Exhibit 10.1
PROVIDENT BANK
AMENDED AND RESTATED
1995
SUPPLEMENTAL EXECUTIVE
RETIREMENT PLAN
INTRODUCTION
WHEREAS , Provident Bank (the “Bank”)
maintains the Supplemental Executive Retirement Plan (the
“1995 SERP”) for the purpose of providing benefits that
“make up” for benefits that cannot be provided under
the Bank’s tax qualified retirement plans due to the
Applicable Limitations (as herein defined) or that are not provided
under such plans due to the deferral of compensation;
and
WHEREAS , the Bank desires to split the 1995 SERP into
two separate plans—one named the Provident Bank Amended and
Restated 1995 Supplemental Executive Retirement Plan (the
“Plan”) and one named the Provident Bank 2005
Supplemental Executive Retirement Plan (the 2005
SERP”)—in connection with the enactment of section 409A
of the Code; and
WHEREAS , the Plan will provide (a) the
supplemental retirement or survivor benefits of the Designated
Executives (as defined herein) that were “earned and
vested” (within the meaning of section 409A of the Code)

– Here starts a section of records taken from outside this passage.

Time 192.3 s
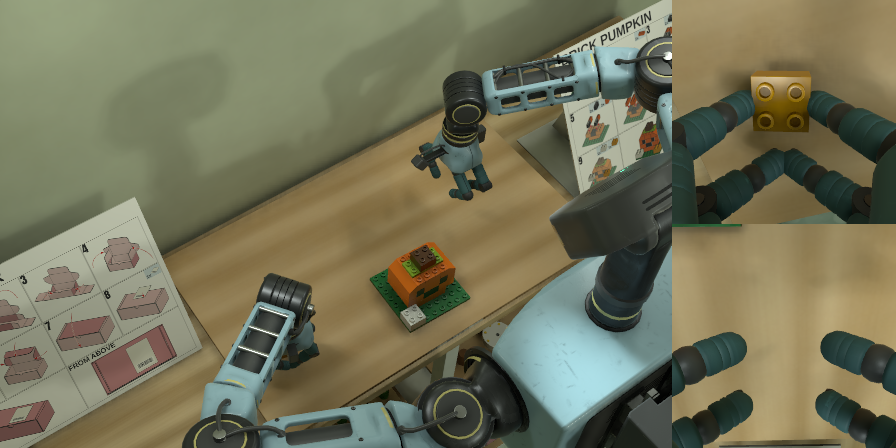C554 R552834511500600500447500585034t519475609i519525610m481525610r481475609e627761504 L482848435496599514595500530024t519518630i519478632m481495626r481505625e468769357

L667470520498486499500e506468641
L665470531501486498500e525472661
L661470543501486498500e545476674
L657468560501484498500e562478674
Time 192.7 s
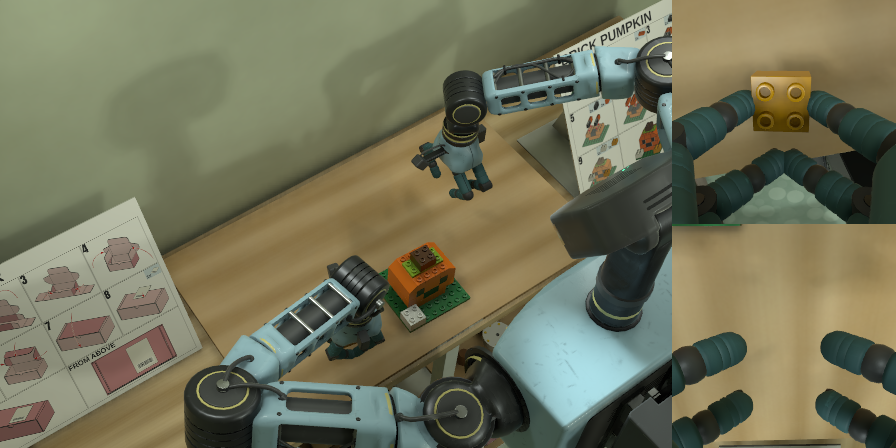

under the 1995 SERP on or prior to December 31, 2004, and
(b) the supplemental incentive savings benefits and
supplemental ESOP benefits of all participants and former
participants in the 1995 SERP that were “earned and
vested” under the 1995 SERP on or prior to December 31,
2004 (such benefits, together with the benefits described in the
preceding clause (a), being the “Grandfathered SERP
Benefits”); and
WHEREAS , the 2005 SERP will provide (a) all
benefits accrued under the 1995 SERP through the day prior to the
Effective Date (as defined herein), other than those provided under
the Plan, and (b) all benefits accrued on and after the
Effective Date to the extent provided for by the terms of the 2005
SERP;
NOW THEREFORE:
The Bank hereby sets forth below the
terms of the Plan, which shall be as follows effective as of the
date last written below (the “Effective
Date”):
ARTICLE I
DEFINITIONS
Wherever appropriate to the purposes
of the Plan, capitalized terms shall have the meanings assigned to
them under the Retirement Plan, the 401(k) Plan, and the ESOP;
provided , however , that the following
special definitions shall apply for purposes of the Plan, unless a
different meaning is clearly indicated by the context:
Section 1.1 Actuarial
Equivalent means a benefit of equivalent value when computed on
the basis of actuarial tables and interest rates adopted under the
provisions of the Retirement Plan for use in making such
computations.
Section 1.2 Applicable
Limitation means any one of the following: (a) the maximum
limitation on annual benefits payable by a qualified defined
benefit plan under section 415(b) of the Code; (b) the maximum
limitations on annual additions to a qualified defined contribution
plan under section 415(c) of the Code; (c) the maximum
limitation on the annual amount of compensation that may be taken
into consideration for contribution and benefit purposes under
section 401(a)(17) of the Code; (d) with respect to the 401(k)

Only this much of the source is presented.